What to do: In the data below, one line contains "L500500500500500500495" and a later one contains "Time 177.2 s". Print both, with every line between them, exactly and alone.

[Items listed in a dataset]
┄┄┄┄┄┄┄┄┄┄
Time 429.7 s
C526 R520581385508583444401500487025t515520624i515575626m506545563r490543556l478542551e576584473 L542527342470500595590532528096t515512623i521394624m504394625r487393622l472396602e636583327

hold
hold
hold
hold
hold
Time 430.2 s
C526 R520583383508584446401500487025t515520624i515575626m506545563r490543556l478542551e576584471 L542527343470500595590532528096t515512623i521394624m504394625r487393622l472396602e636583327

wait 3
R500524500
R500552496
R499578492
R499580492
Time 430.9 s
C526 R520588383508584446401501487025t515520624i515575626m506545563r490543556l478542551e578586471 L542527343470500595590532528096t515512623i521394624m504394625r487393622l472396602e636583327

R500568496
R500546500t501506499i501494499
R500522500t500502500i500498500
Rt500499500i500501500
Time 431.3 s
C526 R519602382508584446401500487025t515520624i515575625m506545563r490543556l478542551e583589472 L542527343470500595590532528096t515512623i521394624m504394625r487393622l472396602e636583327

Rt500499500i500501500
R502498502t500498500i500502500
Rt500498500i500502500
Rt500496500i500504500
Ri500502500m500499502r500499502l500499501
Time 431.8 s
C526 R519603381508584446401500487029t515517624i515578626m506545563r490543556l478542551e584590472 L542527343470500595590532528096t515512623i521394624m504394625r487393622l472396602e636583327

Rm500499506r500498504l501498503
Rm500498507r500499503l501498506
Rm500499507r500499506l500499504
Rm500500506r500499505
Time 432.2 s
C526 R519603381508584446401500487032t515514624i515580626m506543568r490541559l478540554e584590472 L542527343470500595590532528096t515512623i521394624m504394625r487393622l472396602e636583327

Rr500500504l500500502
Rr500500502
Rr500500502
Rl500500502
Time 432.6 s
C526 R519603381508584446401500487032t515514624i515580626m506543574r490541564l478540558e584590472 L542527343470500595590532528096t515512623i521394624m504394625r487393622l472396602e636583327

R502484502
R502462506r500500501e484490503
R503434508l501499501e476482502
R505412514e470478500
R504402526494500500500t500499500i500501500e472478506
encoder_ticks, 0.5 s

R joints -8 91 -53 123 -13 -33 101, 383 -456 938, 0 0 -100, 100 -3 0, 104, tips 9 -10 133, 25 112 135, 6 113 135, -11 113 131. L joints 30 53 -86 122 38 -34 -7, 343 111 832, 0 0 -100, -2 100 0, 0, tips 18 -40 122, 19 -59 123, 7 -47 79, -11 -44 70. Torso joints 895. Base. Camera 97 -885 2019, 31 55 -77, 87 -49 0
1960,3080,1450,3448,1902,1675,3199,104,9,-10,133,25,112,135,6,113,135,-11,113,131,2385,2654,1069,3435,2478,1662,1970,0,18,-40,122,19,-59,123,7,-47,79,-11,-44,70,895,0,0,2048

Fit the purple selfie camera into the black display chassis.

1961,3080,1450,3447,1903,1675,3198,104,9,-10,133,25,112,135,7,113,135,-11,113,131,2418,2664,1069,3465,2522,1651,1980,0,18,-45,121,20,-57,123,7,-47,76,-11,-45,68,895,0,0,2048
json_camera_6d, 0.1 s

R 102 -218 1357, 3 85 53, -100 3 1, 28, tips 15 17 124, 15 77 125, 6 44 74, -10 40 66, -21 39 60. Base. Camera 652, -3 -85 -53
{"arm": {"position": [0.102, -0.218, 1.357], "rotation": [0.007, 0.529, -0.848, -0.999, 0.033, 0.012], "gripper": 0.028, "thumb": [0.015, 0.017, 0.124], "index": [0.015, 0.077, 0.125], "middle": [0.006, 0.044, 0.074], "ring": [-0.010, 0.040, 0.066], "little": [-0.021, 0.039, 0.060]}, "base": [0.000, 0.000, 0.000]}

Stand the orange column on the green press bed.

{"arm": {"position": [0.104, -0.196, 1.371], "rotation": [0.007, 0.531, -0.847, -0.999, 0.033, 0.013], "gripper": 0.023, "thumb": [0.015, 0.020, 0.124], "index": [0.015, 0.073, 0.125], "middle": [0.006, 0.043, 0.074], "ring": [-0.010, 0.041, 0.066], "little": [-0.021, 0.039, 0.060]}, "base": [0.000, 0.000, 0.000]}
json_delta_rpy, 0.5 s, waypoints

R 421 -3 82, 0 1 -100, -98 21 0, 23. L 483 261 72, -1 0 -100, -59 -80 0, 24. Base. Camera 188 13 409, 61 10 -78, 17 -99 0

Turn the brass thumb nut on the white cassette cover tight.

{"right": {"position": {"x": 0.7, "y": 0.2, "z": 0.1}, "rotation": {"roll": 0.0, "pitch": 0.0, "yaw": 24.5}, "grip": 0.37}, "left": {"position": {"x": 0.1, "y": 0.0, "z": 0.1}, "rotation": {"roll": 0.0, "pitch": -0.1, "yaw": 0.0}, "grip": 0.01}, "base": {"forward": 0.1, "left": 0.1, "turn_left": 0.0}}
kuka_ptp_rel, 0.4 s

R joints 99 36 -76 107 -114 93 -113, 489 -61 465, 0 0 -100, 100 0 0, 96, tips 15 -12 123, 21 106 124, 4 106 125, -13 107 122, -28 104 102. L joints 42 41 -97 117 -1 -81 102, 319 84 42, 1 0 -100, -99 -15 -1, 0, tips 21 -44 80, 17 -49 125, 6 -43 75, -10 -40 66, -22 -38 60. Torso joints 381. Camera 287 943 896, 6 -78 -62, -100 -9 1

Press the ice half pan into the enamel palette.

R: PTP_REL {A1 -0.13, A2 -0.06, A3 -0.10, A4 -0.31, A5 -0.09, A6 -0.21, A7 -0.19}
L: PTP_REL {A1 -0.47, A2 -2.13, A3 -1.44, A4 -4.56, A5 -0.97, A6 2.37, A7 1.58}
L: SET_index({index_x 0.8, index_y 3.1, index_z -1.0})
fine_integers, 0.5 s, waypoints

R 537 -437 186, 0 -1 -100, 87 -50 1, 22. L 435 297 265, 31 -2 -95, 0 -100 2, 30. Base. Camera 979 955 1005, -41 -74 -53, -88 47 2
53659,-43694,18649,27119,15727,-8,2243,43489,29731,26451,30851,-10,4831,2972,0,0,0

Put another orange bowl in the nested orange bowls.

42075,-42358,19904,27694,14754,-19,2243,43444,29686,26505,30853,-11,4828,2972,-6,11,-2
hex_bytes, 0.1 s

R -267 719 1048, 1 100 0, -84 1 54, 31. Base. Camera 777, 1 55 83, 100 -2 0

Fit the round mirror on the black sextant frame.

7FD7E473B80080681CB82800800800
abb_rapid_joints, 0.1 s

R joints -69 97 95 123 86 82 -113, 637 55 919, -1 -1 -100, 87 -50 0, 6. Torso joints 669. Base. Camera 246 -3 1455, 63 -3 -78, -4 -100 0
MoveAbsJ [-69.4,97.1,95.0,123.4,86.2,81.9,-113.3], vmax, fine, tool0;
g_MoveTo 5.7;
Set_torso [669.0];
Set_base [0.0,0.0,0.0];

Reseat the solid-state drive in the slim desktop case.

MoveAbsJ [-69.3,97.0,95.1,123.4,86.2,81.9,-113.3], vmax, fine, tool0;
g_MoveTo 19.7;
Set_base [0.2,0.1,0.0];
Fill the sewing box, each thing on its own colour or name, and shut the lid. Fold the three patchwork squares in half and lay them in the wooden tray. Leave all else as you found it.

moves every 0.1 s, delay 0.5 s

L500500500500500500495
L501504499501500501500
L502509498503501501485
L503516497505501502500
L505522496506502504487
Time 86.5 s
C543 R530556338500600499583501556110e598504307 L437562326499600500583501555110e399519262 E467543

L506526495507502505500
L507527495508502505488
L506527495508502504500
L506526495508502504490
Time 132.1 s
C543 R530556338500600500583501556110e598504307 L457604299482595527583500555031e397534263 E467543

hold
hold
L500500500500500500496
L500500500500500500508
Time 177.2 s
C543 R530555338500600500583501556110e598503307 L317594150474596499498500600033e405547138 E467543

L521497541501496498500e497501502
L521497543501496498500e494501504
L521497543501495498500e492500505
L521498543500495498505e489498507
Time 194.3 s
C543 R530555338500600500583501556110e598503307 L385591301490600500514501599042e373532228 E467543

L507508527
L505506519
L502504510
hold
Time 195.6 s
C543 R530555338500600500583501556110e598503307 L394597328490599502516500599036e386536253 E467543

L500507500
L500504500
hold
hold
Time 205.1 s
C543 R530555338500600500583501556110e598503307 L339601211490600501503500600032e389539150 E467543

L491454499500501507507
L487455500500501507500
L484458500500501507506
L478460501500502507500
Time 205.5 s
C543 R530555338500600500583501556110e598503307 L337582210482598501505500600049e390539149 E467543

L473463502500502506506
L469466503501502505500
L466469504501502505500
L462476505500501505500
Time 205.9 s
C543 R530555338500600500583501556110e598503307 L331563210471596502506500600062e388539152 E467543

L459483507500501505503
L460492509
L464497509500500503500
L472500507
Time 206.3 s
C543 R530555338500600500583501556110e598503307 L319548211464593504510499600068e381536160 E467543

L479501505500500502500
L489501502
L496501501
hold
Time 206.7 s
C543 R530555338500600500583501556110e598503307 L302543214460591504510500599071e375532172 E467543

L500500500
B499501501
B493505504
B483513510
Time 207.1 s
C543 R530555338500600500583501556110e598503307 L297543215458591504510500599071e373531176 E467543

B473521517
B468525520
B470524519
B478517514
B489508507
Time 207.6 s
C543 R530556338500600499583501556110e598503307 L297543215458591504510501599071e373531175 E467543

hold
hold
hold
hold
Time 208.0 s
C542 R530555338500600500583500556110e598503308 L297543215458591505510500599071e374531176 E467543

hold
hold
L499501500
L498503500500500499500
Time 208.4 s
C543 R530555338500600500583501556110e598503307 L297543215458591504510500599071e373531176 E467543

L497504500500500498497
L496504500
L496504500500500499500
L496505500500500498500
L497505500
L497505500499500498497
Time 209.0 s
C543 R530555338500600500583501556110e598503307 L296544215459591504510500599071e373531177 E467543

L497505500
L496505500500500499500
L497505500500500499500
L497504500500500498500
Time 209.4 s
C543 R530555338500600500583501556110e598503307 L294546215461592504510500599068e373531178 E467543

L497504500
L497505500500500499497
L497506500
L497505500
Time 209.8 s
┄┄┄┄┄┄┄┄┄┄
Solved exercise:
L500500500500500500495
L501504499501500501500
L502509498503501501485
L503516497505501502500
L505522496506502504487
Time 86.5 s
C543 R530556338500600499583501556110e598504307 L437562326499600500583501555110e399519262 E467543

L506526495507502505500
L507527495508502505488
L506527495508502504500
L506526495508502504490
Time 132.1 s
C543 R530556338500600500583501556110e598504307 L457604299482595527583500555031e397534263 E467543

hold
hold
L500500500500500500496
L500500500500500500508
Time 177.2 s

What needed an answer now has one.